HermitCore as Unikernel
1. S. Lankes, S. Pickartz, and J. Breitbart, “HermitCore: A Unikernel for Extreme Scale Computing,” 2016, doi: 10.1145/2931088.2931093.

HermitCore Features

HermitCore as Unikernel
  • Support for dominant programming models (OpenMP)

  • Single-address space operating system

    • No TLB Shootdown

  • Runtime support

    • Full C-library support (newlib)

    • Support of pthreads and OpenMP

    • Full integration within GCC ⇒ Support of C / C++, Fortran, Go

HermitCore

HermitCore as Unikernel
  • Completly written in C ⇒ error-prone

  • Combination of different tools to manage the build process (make, cmake)

    • difficult to understand

  • Difficult to maintain code, which is (more or less) equivalent between kernel- and user-space

    • e. g. detection of CPU features

Why Rust for Kernel Development?

  • Safe memory handling through Ownership & Borrowing

  • Runtime is split into a OS-independent (libcore) and OS-dependent (libstd) part

  • By registration of a memory allocator, dynamic data structures are already supported

    • Queues, heaps, and linked lists are part of liballoc

  • The Rust community want to create fast and safe code

    • Support to bypass the strict rules ⇒ unsafe code

  • Already used in many kernel-related projects

    • Many projects share their code via Rust’s package manager

    • For instance, x86 specific data structures are shared in https://crates.io/crates/x86

pub unsafe fn wrmsr(msr: u32, value: u64) {
    let low = value as u32;
    let high = (value >> 32) as u32;
    asm!("wrmsr", in("ecx") msr, in("eax") low, in("edx") high);
}

Do we have disadvantage?

  • Kernel development requires Rust’s nightly compiler

  • Rust code isn’t easy

    • It takes time to write applications

  • In general C code should be faster

  • See Exploring Rust for Unikernel Development [1] for details

1. S. Lankes, J. Breitbart, and S. Pickartz, “Exploring Rust for Unikernel Development,” in Proceedings of the 10th Workshop on Programming Languages and Operating Systems, 2019, pp. 8–15, doi: 10.1145/3365137.3365395.

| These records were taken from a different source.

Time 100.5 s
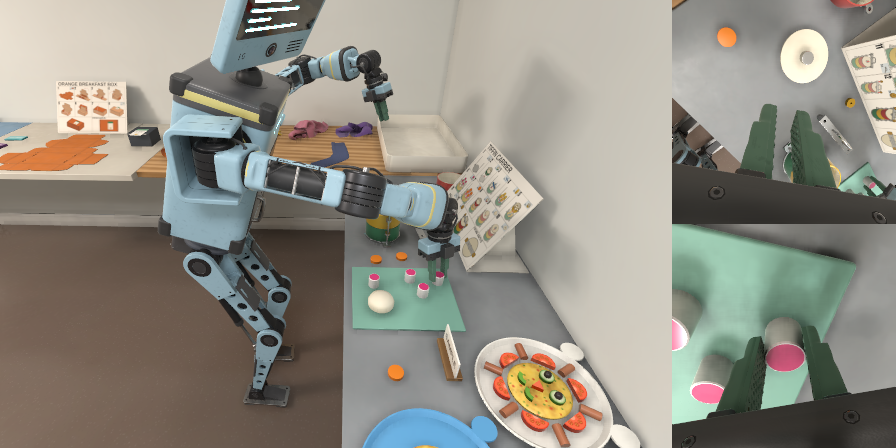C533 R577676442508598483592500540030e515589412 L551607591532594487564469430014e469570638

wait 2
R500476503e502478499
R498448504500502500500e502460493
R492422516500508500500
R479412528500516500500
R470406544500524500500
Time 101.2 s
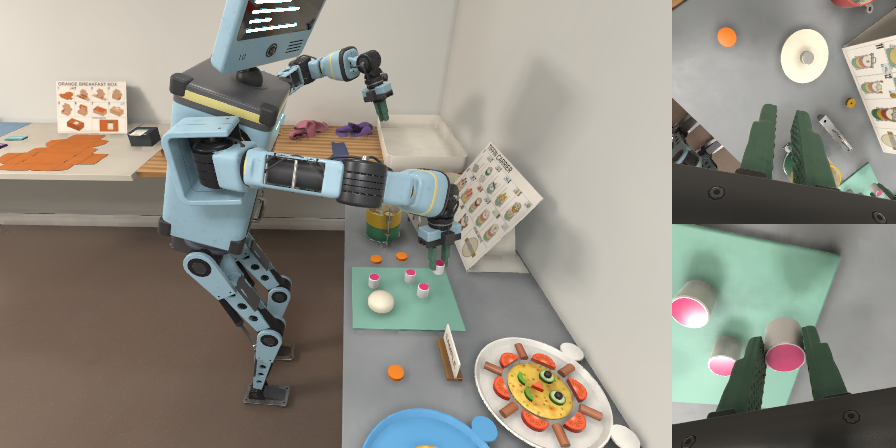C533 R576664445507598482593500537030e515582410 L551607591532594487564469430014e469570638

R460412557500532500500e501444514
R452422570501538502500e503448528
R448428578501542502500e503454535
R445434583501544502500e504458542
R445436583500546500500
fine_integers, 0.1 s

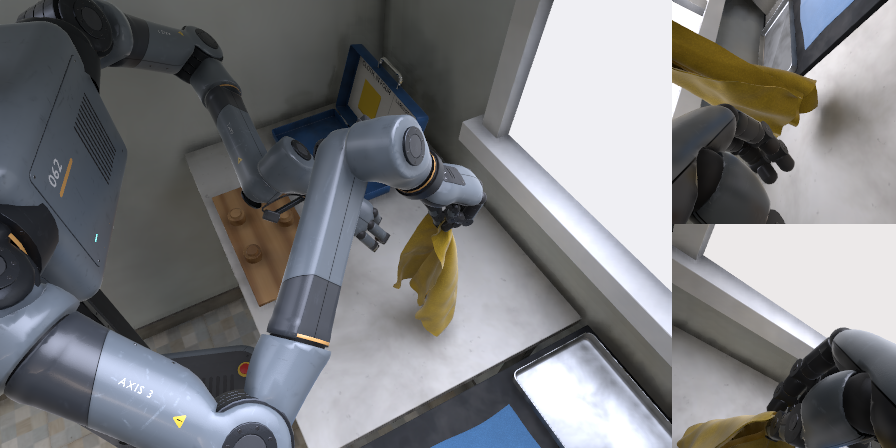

Removing of POSIX-based system libraries

RustyHermit
  • Removing the dependency to the original toolchain

    • No cross-compiler building required

    • Using of Rust’s default linker

  • The kernel is still a static library

    • C-based binary interface

    • Supports Rust’s libstd

Requirements

$ curl --proto '=https' --tlsv1.2 -sSf https://sh.rustup.rs | sh
  • Required tools

    • The tutorial is based on QEMU

    • The kernel requires NASM for SMP

    • Windows users should take a look at Chocolatey, macOS users at brew to install QEMU

    • Here Ubuntu is used as host system

$ sudo apt-get install qemu-system-x86 nasm git

Build your first RustHermit Application

  • Use our demo application as starting point

$ git clone git@github.com:hermitcore/rusty-demo.git
$ cd rusty-demo
$ git submodule init
$ git submodule update
  • Cargo is the Rust package manager, already installed with your toolchain

  • Cargo.toml is describing your dependencies

  • hermit-sys is a helper crate to build the libOS.

[package]
name = "hello_world"
version = "0.1.0"
authors = ["Stefan Lankes <slankes@eonerc.rwth-aachen.de>"]
edition = "2021"
publish = false
license = "MIT/Apache-2.0"
readme = "README.md"
description = "Hello, RustyHermit!"

[target.'cfg(target_os = "hermit")'.dependencies]
hermit-sys = "0.2"

Key elements of HelloWorld

  • The main program is stored in src/main.rs

    • Import the helper crate hermit-sys

#[cfg(target_os = "hermit")]
use hermit_sys as _;

fn main() {
	println!("Hello World!");
}
  • rust-toolchain.toml specified the used nightly compiler.

[toolchain]
channel = "nightly-2022-05-15"
components = [
    "rust-src",
    "llvm-tools-preview",
    "rustfmt",
    "clippy",
]
targets = [ "x86_64-unknown-hermit" ]

Building the demo application

  • Build HelloWorld for RustyHermit

$ cargo build -Zbuild-std=core,alloc,std,panic_abort \
    -Zbuild-std-features=compiler-builtins-mem \
    --target x86_64-unknown-hermit
  • -Zbuild-std rebuilds the libstd and -Zbuild-std-features the compiler buitins (e.g. memcpy)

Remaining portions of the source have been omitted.